SAVED_MODEL_PATH = "./flux_quantized"
dtype = torch.bfloat16
device = "cuda"
quant_type = "int8wo"  # 选择量化类型

def main():
    # 检查是否存在已保存的量化模型
    if not os.path.exists(SAVED_MODEL_PATH):
        print("🚀 正在量化并编译模型（首次运行较慢）...")
        start_load = time.time()
        
        # 加载模型并设置为bfloat16
        pipeline = FluxPipeline.from_pretrained(model_id, torch_dtype=dtype).to(device)

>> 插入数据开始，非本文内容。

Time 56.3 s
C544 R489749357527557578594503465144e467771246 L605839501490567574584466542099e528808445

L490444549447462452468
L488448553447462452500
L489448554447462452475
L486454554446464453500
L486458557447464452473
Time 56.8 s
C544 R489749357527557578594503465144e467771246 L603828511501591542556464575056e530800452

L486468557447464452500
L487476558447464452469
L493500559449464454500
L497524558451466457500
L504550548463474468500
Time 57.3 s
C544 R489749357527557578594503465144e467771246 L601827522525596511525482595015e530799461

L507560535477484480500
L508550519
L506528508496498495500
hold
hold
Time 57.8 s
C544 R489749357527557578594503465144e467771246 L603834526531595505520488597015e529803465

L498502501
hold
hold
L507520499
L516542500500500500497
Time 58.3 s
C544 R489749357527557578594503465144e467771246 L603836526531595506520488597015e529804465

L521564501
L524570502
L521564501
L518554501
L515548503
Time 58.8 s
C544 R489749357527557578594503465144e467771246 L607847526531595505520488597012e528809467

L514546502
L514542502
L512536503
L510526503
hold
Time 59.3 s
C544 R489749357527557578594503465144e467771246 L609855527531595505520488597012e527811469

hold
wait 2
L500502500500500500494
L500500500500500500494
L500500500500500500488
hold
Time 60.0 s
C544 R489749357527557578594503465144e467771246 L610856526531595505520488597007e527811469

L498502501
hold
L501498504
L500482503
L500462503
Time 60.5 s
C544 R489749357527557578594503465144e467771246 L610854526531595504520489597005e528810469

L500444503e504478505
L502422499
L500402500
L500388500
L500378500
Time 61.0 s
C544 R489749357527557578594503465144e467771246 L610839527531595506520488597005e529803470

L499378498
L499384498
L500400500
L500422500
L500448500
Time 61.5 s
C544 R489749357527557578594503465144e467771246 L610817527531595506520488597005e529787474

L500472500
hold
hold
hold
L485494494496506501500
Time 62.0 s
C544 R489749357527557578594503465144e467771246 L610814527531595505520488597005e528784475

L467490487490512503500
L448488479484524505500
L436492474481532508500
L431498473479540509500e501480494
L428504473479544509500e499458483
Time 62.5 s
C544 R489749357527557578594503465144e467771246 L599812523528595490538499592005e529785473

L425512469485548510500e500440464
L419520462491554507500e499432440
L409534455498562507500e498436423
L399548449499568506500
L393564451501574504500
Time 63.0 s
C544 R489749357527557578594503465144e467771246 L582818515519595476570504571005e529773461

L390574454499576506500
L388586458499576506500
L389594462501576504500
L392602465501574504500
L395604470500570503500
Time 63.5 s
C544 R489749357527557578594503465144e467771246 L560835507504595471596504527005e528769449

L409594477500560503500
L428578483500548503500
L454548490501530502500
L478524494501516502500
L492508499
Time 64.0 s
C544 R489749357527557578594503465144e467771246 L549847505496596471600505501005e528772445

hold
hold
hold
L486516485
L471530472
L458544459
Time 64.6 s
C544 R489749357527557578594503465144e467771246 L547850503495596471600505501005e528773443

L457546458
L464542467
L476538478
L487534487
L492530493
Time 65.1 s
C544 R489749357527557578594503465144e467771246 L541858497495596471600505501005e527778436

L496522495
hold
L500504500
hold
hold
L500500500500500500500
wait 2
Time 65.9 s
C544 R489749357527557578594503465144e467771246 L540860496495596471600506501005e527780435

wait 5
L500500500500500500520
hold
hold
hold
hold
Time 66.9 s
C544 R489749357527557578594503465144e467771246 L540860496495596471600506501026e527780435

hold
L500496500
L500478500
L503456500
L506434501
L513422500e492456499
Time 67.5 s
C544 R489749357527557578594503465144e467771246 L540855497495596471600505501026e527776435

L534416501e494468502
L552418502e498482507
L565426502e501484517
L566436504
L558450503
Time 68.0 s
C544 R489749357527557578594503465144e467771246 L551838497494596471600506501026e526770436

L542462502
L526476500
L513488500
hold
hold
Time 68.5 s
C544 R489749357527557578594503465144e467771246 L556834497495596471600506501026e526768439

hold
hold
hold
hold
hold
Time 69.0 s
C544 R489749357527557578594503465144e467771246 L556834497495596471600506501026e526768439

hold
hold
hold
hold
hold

        # 将模型转换为channels_last格式
        pipeline.transformer.to(memory_format=torch.channels_last)

        # 编译模型
        pipeline.transformer = torch.compile(pipeline.transformer, mode="max-autotune", fullgraph=True)

        # 量化模型
        pipeline.transformer = autoquant(pipeline.transformer, error_on_unseen=False)
        # 保存量化后的模型
        pipeline.save_pretrained(SAVED_MODEL_PATH, safe_serialization=False)
        print(f"⏱️ 模型加载、编译与量化耗时: {time.time() - start_load:.2f}秒")

    else:
        print("🔍 发现已保存的量化模型，直接加载...")
        start_load = time.time()
        pipeline = FluxPipeline.from_pretrained(SAVED_MODEL_PATH, torch_dtype=dtype).to(device)
        print(f"⏱️ 模型加载耗时: {time.time() - start_load:.2f}秒")

    # 预热运行（触发编译）
    print("\n🔥 预热运行...")
    for _ in range(3):
        _ = pipeline("a forest", num_inference_steps=30, guidance_scale=3.5)

    # 正式推理测试
    print("\n⏳ 开始推理测试...")
    start_inference = time.time()
    with torch.no_grad():
        image = pipeline(
            "A robot made of exotic candies, chocolates, and sugar decorations, with joints made of candy jelly, adorned with golden sequins and sugar beads. The background is filled with confetti and colorful ribbons, scattered gifts surround the scene, and the air is filled with a sweet aroma, like a dreamlike celebration.",
            num_inference_steps=20,
            guidance_scale=3.5,
        ).images[0]
    elapsed = time.time() - start_inference

    print(f"\n✅ 推理完成！总耗时: {elapsed:.2f}秒")
    print(f"💻 GPU内存使用: {torch.cuda.max_memory_reserved()/1024**3:.2f}GB")
    image.save("output.png")

if __name__ == "__main__":
    main()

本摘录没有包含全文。